Chris - Do you think that's significant in a sense that if someone is depressed, they're not going to care whether they watch their weight or eat a healthy diet.

Paul - Well, there are a couple of associations that have been known from studies of people in the past. One is that folks who are obese tend to have negative emotions and people with negative emotions have a tendency to overeat. We also know that people who are obese have a tendency to underestimate fat levels in food and their fat intake, and we also know that people who have a higher body mass tends to be low in their sensitivity to fat.

Those are all just observations. We were experimentally manipulating the system and really sort of showing that what those observations that had been made in the past were really making sense. And what it suggests is, that perhaps people who tends to be heavier, have a higher body mass, tend to be slightly more depressed or have more negative affect. This tends to affect their ability to perceive fats so that if they were eating something that was say high fat, they might not be able to know that it was high fat, relative to something that were like a skim milk that had very little fat in it. And if they did that and weren't paying attention to how much fat they're eating, it could in fact make their body mass go up, which would put them into sort of a positive spiral of being heavier and having more troubles as a consequence of that.

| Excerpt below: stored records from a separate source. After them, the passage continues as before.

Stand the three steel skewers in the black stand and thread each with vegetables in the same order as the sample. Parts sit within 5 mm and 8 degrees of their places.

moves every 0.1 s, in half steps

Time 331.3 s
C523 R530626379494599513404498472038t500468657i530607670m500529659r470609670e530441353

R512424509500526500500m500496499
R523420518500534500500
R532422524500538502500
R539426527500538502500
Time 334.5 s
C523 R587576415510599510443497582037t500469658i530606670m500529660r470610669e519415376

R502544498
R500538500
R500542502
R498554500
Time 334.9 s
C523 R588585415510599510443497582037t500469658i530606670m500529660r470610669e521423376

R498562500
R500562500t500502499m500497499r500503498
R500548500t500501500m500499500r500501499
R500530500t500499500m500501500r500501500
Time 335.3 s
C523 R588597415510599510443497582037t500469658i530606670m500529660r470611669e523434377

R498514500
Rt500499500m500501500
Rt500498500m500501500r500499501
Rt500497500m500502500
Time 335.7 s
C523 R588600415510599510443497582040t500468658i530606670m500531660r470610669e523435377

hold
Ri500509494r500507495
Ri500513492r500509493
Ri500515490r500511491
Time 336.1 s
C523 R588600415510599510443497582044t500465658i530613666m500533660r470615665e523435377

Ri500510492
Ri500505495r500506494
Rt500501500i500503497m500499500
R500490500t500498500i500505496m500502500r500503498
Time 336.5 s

Chris - And equally, people who become depressed, yes, there may be some motivational factors but also, they could end up eating more than they think they are - fat intake that is, and that would translate into a weight gain which could then become self-fulfilling.

Paul - Yeah, the problem with this is that if you're not paying attention to what you're eating. You already have a predisposition to overeat and if you're not aware of how much fat you're eating then there's this cycle of obesity going up, negative emotions going up, overeating and inattentiveness, or inability to perceive fat level going up and on, and on, it would go.